Subsequently, in 2021, Novacyt has launched VersaLab™ mobile processing laboratories, to provide rapid turnaround on-site PCR testing, and VersaLab™ Portable, which allows for an additional level of support in near-patient testing environments. These product offerings have been designed to be used in settings ranging from sports, education, travel and leisure, workplace testing and retail and using the Novacyt's PROmate® assays are able to provide rapid results to users in under 80 minutes.

 

Strategy Update

At the half year results in September 2020, the Company provided an update on its three-pillar strategy of organic, R&D and acquisitive growth, which included the following:

 

·      Investment in R&D to deliver new products in the respiratory and transplant bacterial and viral diagnostic markets

·      Investment in commercial infrastructure to establish a direct sales force in key markets in Europe and the US

·      Selective product/technology and company acquisitions to generate additional revenues and expand its core capabilities whilst maintaining attractive margins

·      Investment in developing new IP portfolio to enhance and secure future value

 

Since this update, Novacyt has continued to deliver against this strategy, namely investment in R&D to grow its respiratory portfolio for COVID-19 testing, establishment of a direct commercial infrastructure in the UK, the acquisition of IT-IS International Limited (IT-IS) to secure key instrumentation IP and expand the Company's core capabilities and product offering, and expansion of its patent portfolio.

 

Novacyt has also continued to build on this strategy for delivering long-term growth.

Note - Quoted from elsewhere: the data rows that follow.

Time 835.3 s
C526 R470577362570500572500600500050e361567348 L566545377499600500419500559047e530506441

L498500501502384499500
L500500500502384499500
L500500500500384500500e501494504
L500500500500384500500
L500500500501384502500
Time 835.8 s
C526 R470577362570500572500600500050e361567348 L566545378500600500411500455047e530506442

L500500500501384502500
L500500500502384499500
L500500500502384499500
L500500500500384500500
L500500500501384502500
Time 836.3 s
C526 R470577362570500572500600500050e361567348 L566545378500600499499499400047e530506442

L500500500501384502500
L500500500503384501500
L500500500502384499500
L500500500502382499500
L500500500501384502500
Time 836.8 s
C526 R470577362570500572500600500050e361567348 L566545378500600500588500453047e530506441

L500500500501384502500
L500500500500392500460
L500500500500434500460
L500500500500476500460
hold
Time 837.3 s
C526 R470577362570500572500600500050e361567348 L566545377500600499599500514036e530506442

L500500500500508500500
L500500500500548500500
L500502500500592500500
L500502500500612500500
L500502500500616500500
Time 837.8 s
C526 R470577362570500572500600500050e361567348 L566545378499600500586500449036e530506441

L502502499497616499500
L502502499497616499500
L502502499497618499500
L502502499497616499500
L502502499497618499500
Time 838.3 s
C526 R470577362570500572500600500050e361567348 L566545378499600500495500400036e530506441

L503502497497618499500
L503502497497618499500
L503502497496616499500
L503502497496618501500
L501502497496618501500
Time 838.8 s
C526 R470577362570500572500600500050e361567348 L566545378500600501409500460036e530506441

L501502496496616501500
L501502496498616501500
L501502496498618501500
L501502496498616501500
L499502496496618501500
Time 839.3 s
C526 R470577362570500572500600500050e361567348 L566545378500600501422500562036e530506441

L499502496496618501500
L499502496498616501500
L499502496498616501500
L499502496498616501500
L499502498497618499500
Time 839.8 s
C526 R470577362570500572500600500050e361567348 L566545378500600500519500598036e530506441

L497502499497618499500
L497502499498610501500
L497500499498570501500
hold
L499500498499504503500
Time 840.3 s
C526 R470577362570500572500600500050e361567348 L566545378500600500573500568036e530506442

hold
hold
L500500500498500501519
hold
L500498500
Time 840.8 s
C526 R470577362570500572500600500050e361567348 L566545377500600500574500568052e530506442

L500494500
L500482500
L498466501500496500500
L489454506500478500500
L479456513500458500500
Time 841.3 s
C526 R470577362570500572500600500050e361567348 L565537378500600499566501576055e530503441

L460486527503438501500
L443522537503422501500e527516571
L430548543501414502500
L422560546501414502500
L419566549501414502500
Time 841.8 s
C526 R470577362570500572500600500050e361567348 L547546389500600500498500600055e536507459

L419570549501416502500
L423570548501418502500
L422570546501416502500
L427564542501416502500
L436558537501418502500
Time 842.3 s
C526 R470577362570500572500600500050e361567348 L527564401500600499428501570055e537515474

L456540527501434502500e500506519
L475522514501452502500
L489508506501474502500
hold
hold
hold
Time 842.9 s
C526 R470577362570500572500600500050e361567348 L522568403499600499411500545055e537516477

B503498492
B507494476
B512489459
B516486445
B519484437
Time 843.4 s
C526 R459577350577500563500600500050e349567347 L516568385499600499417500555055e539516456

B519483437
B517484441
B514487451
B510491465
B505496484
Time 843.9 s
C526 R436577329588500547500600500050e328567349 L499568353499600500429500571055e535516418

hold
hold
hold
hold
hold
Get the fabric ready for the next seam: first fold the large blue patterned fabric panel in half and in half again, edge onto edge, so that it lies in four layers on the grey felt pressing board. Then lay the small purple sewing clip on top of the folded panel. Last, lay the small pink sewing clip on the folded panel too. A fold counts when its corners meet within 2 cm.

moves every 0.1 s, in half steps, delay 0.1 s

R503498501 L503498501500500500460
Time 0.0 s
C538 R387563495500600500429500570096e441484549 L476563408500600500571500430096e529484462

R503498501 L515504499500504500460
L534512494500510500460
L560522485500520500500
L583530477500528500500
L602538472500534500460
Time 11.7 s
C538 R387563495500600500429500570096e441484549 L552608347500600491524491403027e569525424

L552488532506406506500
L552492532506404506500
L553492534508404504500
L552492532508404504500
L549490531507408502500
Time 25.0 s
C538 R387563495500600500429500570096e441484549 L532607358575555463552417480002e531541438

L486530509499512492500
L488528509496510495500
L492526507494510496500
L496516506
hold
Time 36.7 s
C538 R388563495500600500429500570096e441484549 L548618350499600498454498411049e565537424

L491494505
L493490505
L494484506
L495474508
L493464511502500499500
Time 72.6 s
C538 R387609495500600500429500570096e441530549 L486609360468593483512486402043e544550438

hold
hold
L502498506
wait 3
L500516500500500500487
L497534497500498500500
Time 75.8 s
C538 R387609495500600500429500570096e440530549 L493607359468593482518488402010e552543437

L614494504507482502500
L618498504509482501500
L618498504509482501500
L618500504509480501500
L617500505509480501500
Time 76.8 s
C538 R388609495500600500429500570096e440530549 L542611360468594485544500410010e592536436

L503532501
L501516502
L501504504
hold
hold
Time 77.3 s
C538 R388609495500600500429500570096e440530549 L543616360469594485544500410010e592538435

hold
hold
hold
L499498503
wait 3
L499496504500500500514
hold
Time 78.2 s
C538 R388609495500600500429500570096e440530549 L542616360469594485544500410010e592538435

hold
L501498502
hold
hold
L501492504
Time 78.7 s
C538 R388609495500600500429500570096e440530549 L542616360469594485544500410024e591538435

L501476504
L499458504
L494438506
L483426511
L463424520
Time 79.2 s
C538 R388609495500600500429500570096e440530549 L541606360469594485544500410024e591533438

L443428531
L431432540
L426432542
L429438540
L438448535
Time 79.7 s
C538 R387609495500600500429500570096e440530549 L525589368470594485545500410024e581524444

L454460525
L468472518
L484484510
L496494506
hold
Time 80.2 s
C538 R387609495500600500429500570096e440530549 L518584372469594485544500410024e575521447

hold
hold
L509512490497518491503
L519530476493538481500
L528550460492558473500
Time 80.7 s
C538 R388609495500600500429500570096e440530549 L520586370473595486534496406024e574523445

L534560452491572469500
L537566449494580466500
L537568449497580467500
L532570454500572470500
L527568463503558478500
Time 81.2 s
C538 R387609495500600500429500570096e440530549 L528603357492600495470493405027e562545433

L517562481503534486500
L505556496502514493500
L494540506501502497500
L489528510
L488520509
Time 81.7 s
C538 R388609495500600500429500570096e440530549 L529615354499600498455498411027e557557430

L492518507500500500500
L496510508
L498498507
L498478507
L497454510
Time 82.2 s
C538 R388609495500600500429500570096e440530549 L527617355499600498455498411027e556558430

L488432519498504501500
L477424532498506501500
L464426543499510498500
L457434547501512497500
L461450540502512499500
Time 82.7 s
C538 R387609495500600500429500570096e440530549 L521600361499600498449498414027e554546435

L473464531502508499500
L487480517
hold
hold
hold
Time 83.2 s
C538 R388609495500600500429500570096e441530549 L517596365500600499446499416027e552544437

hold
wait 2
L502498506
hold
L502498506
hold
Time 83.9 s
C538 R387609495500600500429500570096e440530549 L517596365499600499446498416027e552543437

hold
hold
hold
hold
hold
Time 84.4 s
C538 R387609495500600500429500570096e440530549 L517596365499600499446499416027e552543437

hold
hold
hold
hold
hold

Through analysis of the business and the broader IVD market, as well as engagement with global diagnostics experts and key opinion leaders, Novacyt has triaged organic and R&D growth opportunities to be developed by the Company's expertise in molecular and protein diagnostics. These include the following areas of focus:

 

·      Test menu expansion

·      Instrument expansion

·      Geographic expansion

 

The Company remains focused on executing against its M&A strategy to supplement these growth initiatives.

 

Test menu expansion

Historically, Novacyt has built a reputation for the rapid innovation and high performance of its diagnostic technologies in the scientific and clinical community and today the Company has one of the most comprehensive research-use-only (RUO) PCR test menus in the world, as well as over 60 CE Mark approved clinical diagnostic tests. This test menu capability comes from the Company's strong bioinformatics and test design expertise which, coupled with its regulatory capabilities, means Novacyt is able to rapidly bring new and approved tests to the market. The Company will continue to leverage this chemistry foundation to expand its RUO and approved diagnostic test menu, with a focus on the following three areas:

 

·      COVID-19 testing - Continue to expand Novacyt's COVID-19 test menu for the detection of new SARS-CoV-2 variants as they are identified and any reagent innovations which support testing efficiencies and results delivery

·      COVID-19 Plus testing - Targeted test menu expansion into closely adjacent areas of COVID-19, (e.g., Flu A, Flu B), biomarker monitoring to predict COVID-19 progression / response to treatments (e.g., IFI27 biomarker for COVID-19 disease severity) to diagnose conditions in infected / recovered patients (e.g., factors related to "long COVID-19")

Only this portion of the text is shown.